Cleaning his room, Nialie didn’t quite know what to make of the changes. The pinups of hockey players pasted to the wall (Guy Lafleur, Yvan Cournoyer, Ken Dryden) had been displaced by a row of McTavish labels peeled carefully off bottles that had been soaked in the sink, and a photograph of the McTavish building on Fifth Avenue, scissored out of the last quarterly report.
“What does an ‘adjusted dividend’ mean?” he asked at the sabbath table.
“Search me,” Henry replied.
“‘Amortization of goodwill and other intangible assets’?”

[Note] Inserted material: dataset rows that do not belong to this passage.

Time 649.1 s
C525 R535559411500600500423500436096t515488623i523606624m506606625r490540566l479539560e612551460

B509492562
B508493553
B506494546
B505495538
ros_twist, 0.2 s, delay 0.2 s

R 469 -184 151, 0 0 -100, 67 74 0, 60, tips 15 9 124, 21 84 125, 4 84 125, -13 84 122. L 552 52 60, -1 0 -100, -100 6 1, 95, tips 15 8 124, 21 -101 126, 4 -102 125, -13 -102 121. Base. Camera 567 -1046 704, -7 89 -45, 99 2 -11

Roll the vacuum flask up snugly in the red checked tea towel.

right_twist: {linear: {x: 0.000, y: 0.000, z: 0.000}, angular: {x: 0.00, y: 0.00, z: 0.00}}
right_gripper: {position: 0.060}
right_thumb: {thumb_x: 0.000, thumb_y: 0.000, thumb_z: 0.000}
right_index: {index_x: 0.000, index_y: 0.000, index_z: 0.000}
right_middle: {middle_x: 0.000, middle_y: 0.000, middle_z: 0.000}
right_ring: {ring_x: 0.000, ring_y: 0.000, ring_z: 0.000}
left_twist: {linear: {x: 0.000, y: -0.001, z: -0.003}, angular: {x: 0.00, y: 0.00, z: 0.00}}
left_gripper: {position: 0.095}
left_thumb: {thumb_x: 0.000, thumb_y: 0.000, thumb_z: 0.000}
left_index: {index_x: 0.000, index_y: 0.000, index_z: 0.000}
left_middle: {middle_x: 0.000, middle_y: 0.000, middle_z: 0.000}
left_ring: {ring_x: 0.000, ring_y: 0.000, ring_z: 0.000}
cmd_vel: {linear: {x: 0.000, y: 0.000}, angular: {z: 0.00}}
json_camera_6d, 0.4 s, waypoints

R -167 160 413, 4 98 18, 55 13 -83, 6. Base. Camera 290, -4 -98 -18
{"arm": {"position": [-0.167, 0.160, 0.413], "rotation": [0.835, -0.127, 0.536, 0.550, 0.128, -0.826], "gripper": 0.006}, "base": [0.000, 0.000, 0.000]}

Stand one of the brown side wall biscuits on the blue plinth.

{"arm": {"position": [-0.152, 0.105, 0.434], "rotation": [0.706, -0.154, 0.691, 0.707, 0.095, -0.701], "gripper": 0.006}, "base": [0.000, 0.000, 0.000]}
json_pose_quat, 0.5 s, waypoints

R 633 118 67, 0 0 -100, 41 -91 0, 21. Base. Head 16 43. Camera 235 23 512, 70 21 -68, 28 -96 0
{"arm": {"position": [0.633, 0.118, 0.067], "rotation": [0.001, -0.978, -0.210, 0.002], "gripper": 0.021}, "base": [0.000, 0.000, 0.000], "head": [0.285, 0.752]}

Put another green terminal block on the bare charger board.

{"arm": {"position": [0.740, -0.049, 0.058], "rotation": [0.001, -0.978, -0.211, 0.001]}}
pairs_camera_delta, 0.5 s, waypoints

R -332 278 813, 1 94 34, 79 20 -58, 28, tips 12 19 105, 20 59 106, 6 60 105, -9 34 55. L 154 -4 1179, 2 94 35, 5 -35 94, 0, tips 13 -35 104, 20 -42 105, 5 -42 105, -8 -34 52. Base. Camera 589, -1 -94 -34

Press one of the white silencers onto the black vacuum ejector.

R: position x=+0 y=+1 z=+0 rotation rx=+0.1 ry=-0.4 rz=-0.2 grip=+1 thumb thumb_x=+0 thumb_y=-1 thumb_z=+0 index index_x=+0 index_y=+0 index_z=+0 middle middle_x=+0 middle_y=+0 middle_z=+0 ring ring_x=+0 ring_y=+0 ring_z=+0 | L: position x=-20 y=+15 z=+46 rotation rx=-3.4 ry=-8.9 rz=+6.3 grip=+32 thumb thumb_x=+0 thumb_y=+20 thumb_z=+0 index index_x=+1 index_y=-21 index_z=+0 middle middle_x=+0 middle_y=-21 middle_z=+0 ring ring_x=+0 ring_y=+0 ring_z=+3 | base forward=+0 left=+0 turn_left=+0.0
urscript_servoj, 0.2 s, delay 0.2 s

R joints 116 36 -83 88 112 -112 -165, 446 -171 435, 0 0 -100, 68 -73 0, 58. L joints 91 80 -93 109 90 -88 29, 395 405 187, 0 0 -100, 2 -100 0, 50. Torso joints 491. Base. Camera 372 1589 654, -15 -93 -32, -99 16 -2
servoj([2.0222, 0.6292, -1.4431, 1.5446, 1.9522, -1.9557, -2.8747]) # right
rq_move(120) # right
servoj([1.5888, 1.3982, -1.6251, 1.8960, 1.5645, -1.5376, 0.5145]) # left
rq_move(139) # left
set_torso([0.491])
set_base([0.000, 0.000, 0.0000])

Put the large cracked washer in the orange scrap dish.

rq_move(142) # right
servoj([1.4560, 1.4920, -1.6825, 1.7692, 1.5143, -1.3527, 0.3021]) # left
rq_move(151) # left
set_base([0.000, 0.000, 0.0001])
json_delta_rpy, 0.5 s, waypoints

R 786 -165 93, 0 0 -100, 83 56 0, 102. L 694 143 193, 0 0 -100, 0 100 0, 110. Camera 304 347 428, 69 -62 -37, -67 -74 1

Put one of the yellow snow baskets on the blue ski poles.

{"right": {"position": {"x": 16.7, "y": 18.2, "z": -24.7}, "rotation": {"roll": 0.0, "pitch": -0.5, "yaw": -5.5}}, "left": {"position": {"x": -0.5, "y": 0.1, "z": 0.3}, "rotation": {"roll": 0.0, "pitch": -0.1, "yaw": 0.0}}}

“I’m afraid your father is a prize klotz in these matters.”
“‘A covenant’?”
“Ah. Now we’re talking turkey. We are Am Berit, ‘The People of the Covenant.’ A covenant is what Riboyne Shel O’lem made with us at Mount Sinai, choosing Jews over all the other peoples in the world, liberating us from slavery in Egypt. Now how would you say Egypt in Hebrew?”
“I don’t remember.”
“Come on.”
“Eretz Mitzraim.”
“Yes. Excellent. Now in every generation, each person should feel as though he himself had gone forth from Eretz Mitzraim, as it is written: ‘And you shall explain to your child on that day, it is because of what the Lord did for me when I, myself, went forth from Egypt.’”
Hypocrite, Isaac thought, his only response a smirk. Hypocrite, hypocrite.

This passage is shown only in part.